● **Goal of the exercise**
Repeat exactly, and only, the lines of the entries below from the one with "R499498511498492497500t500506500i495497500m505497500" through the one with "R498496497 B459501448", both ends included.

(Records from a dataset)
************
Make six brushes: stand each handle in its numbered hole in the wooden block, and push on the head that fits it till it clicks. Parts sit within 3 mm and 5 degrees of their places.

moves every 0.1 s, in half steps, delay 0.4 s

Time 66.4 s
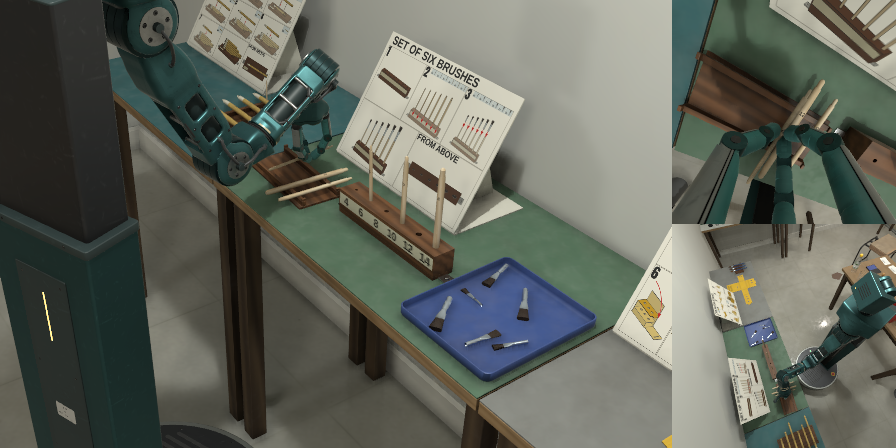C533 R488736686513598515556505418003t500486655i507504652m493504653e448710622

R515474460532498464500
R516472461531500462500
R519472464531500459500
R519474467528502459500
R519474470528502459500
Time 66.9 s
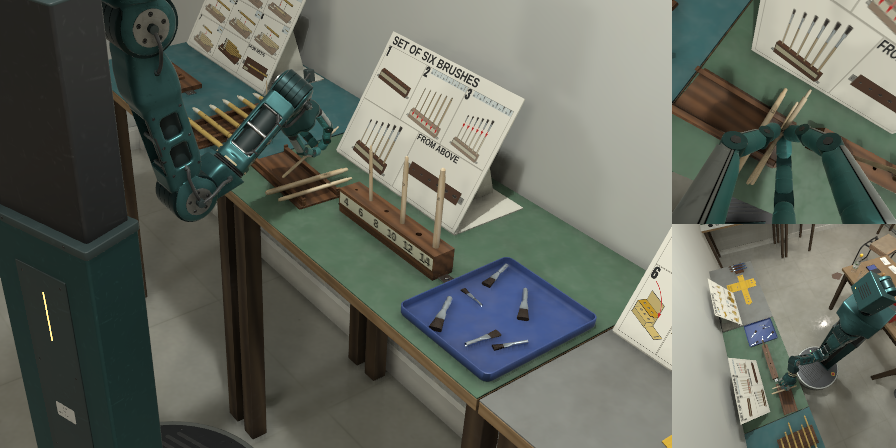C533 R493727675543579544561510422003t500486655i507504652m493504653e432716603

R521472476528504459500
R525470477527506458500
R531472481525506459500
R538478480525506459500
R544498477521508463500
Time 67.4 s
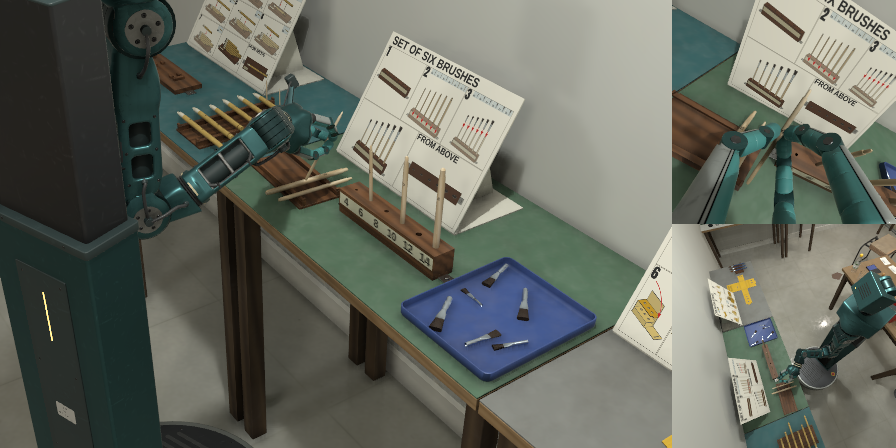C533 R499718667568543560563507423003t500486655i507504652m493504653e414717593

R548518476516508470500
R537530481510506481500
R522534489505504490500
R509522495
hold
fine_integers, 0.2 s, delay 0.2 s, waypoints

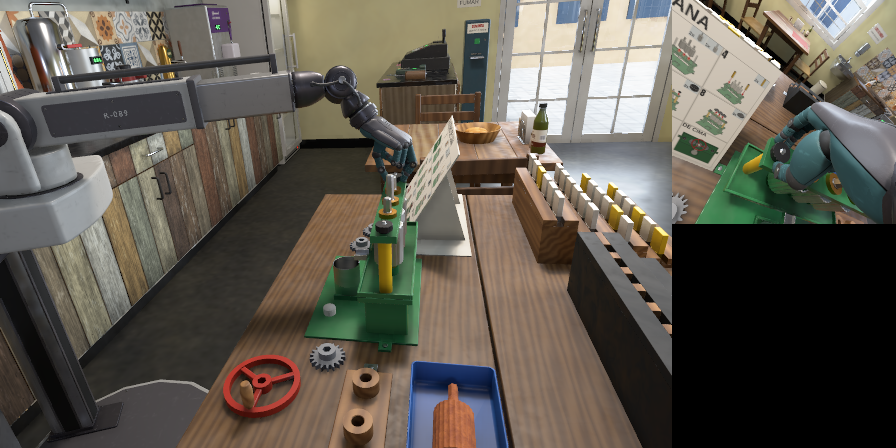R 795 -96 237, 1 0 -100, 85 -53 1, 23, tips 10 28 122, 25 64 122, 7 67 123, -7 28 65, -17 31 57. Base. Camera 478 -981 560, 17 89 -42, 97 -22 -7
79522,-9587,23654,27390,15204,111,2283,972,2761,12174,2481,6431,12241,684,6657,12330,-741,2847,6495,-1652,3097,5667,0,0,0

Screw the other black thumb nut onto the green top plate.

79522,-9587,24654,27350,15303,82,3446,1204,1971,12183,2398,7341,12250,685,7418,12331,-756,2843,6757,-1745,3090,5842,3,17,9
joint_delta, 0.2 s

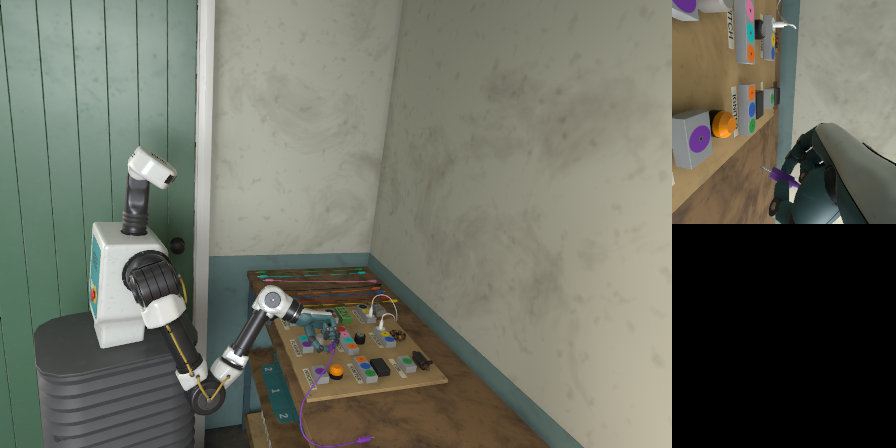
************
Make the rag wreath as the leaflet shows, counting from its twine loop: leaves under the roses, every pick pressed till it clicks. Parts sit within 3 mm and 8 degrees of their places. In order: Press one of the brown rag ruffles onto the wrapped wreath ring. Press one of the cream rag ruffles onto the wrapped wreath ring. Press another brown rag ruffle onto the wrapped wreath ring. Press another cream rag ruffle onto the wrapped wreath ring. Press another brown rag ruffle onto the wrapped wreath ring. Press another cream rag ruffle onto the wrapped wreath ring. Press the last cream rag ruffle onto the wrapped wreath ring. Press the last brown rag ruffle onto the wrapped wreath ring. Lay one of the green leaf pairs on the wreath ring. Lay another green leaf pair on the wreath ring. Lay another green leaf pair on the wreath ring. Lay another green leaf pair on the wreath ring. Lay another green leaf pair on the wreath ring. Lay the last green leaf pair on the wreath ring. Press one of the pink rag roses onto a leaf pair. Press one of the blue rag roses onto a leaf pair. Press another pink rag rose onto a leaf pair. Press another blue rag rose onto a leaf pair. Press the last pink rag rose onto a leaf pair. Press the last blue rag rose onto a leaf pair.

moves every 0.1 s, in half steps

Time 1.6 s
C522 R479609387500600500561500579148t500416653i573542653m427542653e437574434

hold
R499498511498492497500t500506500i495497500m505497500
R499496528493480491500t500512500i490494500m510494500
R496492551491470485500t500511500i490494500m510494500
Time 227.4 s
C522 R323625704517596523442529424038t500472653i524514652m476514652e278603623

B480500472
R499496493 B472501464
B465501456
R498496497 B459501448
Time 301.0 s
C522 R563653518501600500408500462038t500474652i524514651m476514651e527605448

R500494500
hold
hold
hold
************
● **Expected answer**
R499498511498492497500t500506500i495497500m505497500
R499496528493480491500t500512500i490494500m510494500
R496492551491470485500t500511500i490494500m510494500
Time 227.4 s
C522 R323625704517596523442529424038t500472653i524514652m476514652e278603623

B480500472
R499496493 B472501464
B465501456
R498496497 B459501448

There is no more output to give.